Fresno City College football players lent a helping hand to a 94-year-old Navy veteran.

In 1940, then-17-year-old Chester Thomason used dynamite to blow open Crystal Cave at Sequoia National Park, launching the spot as a popular tourist stop.

Thomason went on to serve in World War II but had not been inside the cave since. His wish was to return to the site, and his son, Corey, became even more determined to make that happen after an attempt in 2013 failed because of the treacherous terrain.

Mission accomplished Monday.

Rams players Jamal Pickett, Briquez Alvies, DJ Morgan, Boom Kubota and Braylen Williams answered the call.

Usually, the cave is not accessible by wheelchair.
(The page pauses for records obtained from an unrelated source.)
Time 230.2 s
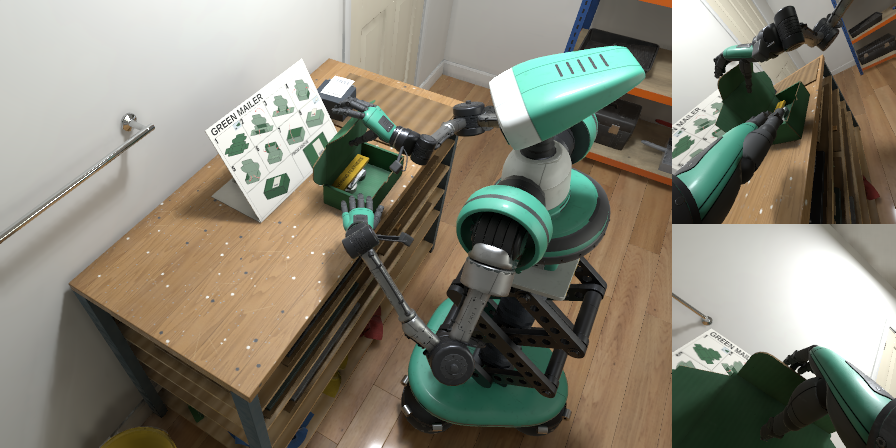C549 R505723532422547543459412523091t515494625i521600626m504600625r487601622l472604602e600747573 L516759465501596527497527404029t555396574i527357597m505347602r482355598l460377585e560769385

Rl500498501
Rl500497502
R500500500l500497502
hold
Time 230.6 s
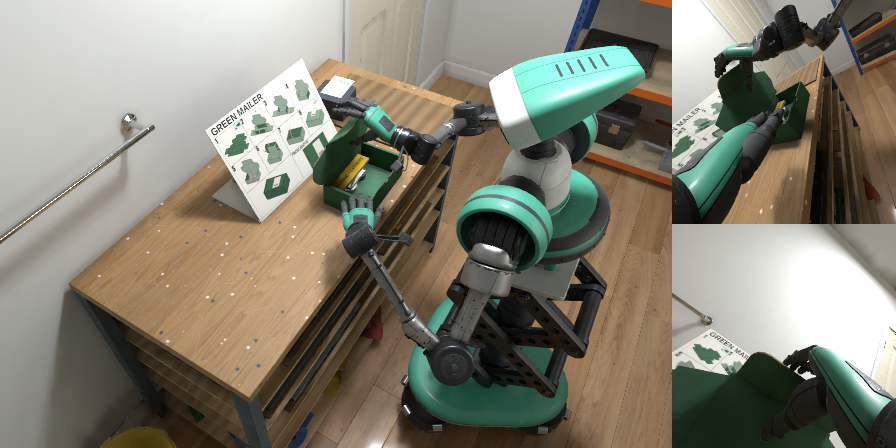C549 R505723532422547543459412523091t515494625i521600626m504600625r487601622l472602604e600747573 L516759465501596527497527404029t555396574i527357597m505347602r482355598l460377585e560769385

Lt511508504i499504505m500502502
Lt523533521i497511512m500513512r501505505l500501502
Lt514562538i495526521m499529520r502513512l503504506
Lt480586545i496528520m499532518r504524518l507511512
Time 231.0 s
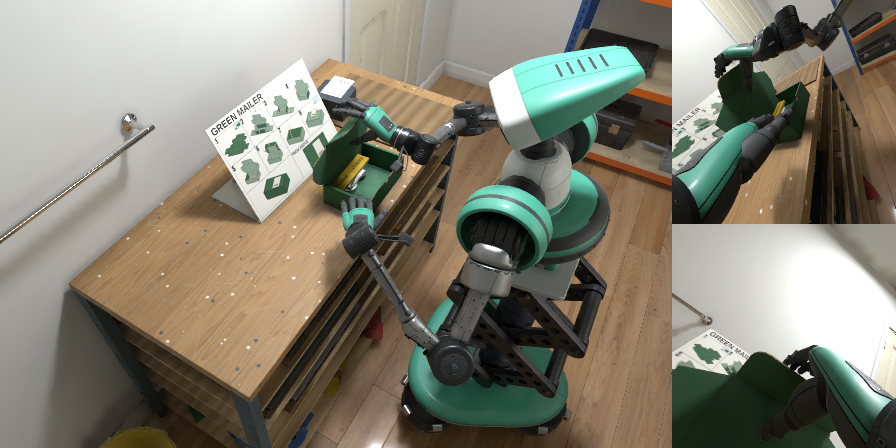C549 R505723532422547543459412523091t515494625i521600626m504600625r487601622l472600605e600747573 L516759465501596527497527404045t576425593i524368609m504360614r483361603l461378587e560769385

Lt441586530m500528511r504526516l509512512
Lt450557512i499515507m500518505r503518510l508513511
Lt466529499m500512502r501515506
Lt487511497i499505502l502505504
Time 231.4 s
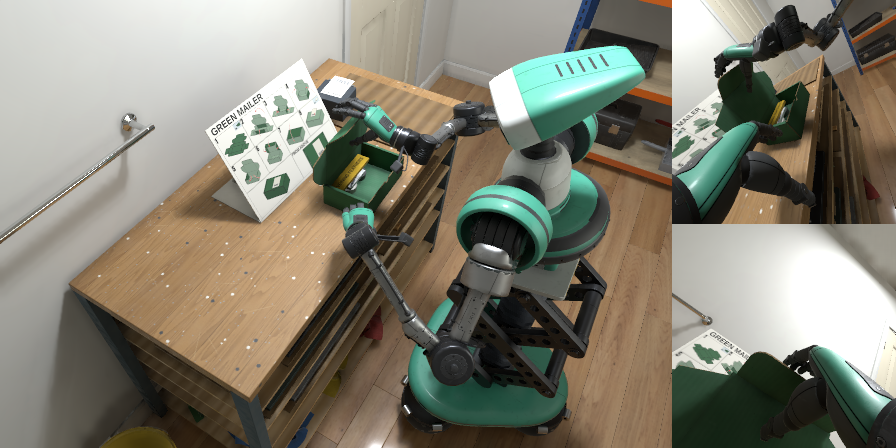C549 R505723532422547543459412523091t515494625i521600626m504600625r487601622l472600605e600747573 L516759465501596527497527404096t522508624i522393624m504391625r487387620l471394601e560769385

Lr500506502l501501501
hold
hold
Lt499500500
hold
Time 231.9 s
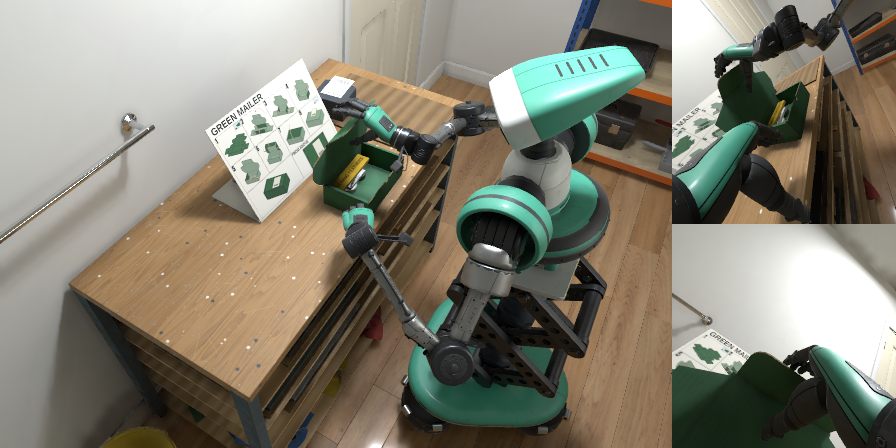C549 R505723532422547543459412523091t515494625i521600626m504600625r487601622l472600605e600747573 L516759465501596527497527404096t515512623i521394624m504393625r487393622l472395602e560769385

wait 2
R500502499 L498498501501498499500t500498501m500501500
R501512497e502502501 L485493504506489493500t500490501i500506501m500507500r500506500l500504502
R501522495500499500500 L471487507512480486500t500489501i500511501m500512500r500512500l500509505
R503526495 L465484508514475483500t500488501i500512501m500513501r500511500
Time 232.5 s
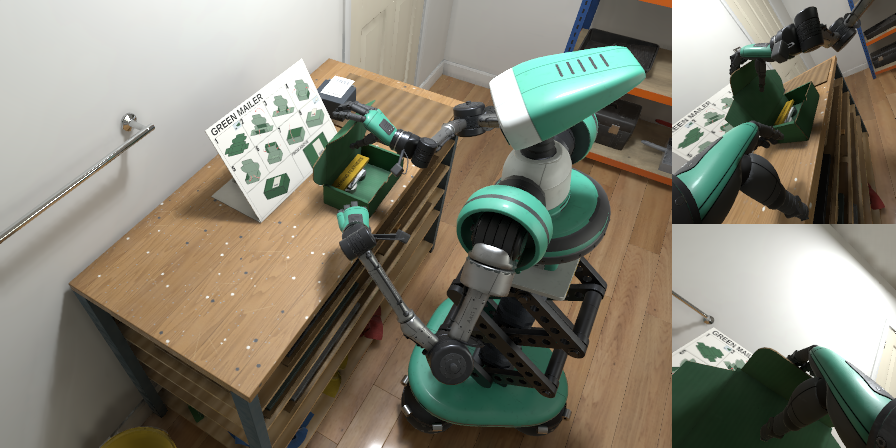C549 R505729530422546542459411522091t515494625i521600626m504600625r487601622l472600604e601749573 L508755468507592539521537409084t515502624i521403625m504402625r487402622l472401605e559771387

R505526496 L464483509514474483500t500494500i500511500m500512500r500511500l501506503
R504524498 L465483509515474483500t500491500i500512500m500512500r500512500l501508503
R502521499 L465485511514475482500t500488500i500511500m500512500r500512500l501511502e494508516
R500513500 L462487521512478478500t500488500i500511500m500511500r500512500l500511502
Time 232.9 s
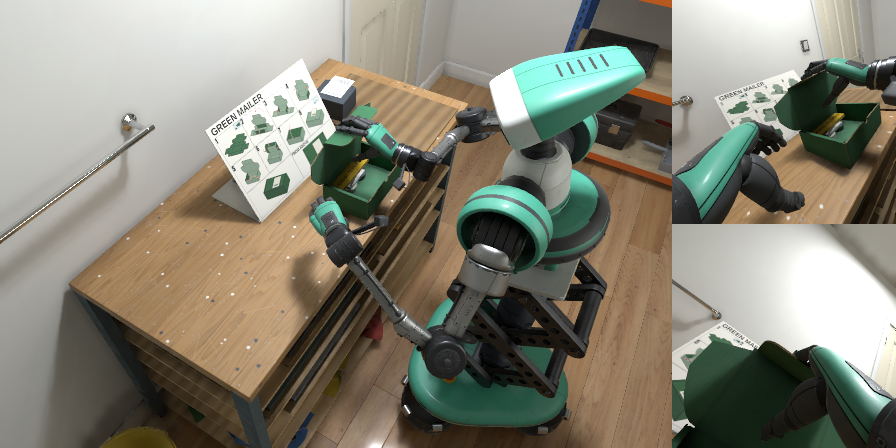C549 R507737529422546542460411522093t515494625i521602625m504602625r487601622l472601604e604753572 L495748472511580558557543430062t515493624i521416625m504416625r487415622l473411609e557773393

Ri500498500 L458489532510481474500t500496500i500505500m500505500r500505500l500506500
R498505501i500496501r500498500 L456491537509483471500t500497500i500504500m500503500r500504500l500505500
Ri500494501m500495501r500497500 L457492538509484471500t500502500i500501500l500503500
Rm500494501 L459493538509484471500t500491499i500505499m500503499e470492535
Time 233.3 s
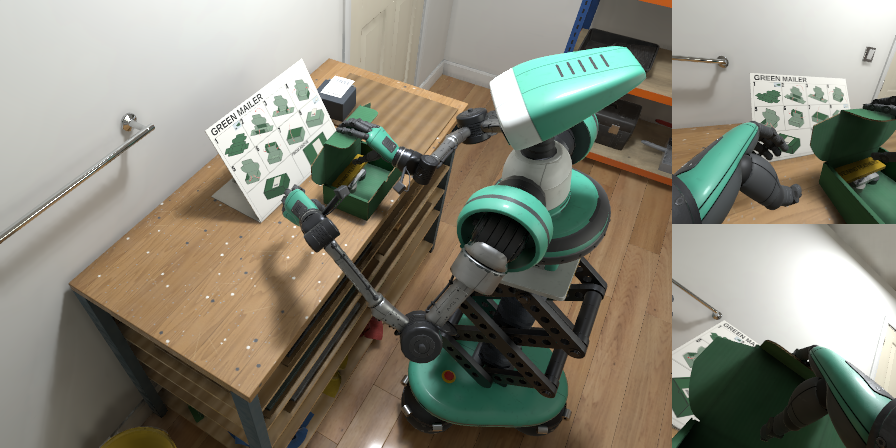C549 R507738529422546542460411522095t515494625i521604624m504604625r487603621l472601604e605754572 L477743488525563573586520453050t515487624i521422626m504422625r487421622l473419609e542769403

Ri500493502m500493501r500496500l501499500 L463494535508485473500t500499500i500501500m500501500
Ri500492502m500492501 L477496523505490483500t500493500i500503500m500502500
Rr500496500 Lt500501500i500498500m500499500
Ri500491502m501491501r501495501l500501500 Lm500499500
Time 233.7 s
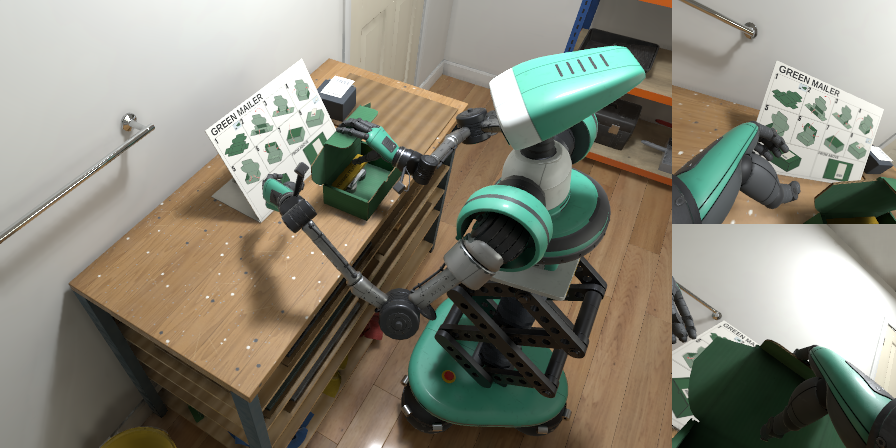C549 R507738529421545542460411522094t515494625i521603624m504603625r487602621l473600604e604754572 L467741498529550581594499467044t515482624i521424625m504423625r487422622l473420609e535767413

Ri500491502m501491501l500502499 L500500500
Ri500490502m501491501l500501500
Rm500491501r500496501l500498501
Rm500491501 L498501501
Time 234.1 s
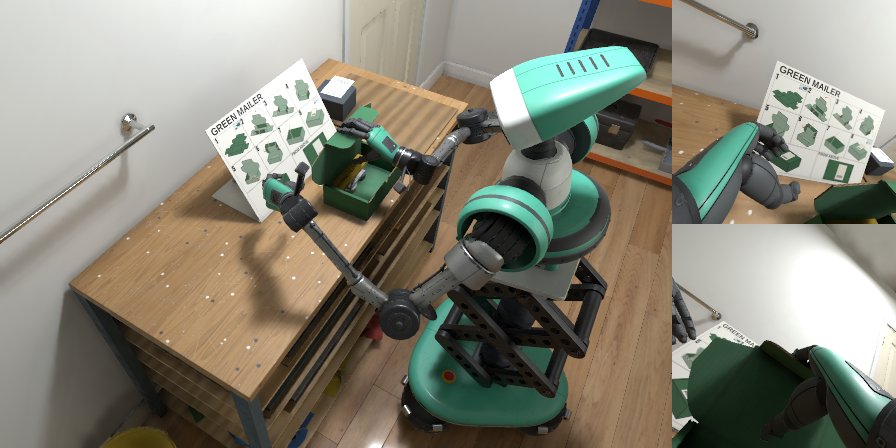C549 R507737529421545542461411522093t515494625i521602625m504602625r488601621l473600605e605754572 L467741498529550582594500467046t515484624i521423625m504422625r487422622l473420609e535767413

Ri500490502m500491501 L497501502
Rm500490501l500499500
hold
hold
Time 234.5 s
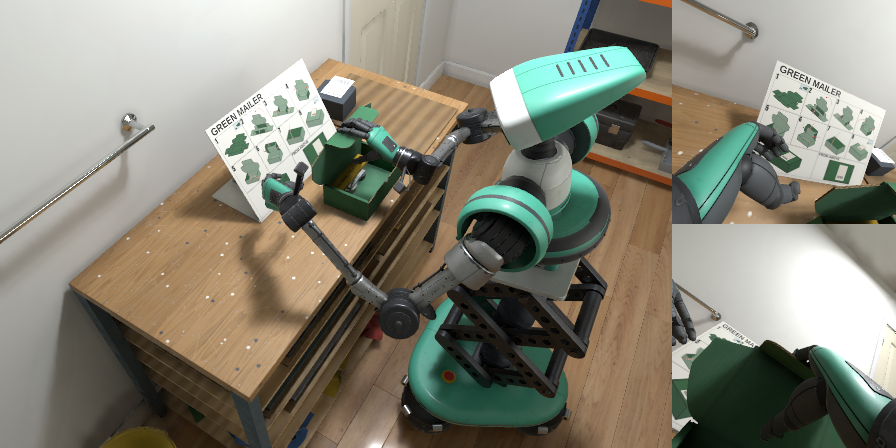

But an exception would be made for Thomason.

Corey Thomason knew he “needed college football players for this mission” and researched athletic departments in the central San Joaquin Valley. Eventually he zeroed in on coach Tony Caviglia and Fresno City.

“He asked, ‘Should I bring two or three? ’ ” Thomason recalls. “I said, ‘I’m a fan of overkill.’ I said three and he brought five, and I’m glad he did. Those guys did a tremendous job.”

Caviglia said “it took a lot of work” because of a “steep grade and a rocky path to the opening.” The players carried Thomason on his wheelchair past areas where there were steps.

“It was emotional. When he got down there the mouth of the cave, he started to reminisce about his best friend,” Corey Thomason said. “He was telling certain stories about the things he did. He made the passageways and since then stalactites have formed.”

Crystal Cave was first discovered by National Park Service trail crew employees Alex Medley and Cassius Webster in April 1918.

Current park ranger Katie Wightman, with eight colleagues, were thrilled to see Chester Thomason finally complete his return trip.

“We were happy to talk to him and get his story on that day,” Wightman said. “We came up with a plan to get Chester down there. It was a really amazing thing to do this incredible thing. I can’t say enough of those football players.”